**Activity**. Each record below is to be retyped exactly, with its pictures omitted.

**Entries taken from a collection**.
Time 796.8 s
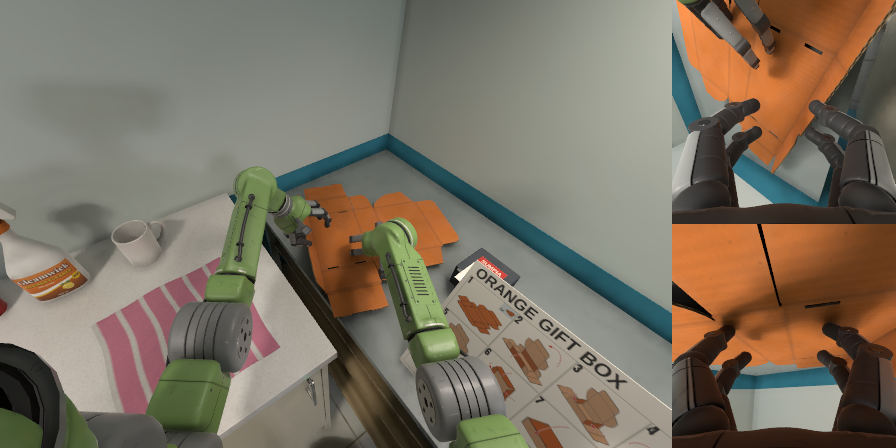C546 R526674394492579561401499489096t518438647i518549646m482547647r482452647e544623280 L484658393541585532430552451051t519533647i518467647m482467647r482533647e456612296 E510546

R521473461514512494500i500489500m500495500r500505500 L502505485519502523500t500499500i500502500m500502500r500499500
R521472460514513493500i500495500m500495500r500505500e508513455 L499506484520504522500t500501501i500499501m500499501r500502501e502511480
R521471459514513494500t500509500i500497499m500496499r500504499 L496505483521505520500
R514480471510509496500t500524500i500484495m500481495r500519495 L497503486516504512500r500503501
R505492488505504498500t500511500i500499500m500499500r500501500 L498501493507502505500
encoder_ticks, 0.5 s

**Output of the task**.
Time 796.8 s
C546 R526674394492579561401499489096t518438647i518549646m482547647r482452647e544623280 L484658393541585532430552451051t519533647i518467647m482467647r482533647e456612296 E510546

R521473461514512494500i500489500m500495500r500505500 L502505485519502523500t500499500i500502500m500502500r500499500
R521472460514513493500i500495500m500495500r500505500e508513455 L499506484520504522500t500501501i500499501m500499501r500502501e502511480
R521471459514513494500t500509500i500497499m500496499r500504499 L496505483521505520500
R514480471510509496500t500524500i500484495m500481495r500519495 L497503486516504512500r500503501
R505492488505504498500t500511500i500499500m500499500r500501500 L498501493507502505500
encoder_ticks, 0.5 s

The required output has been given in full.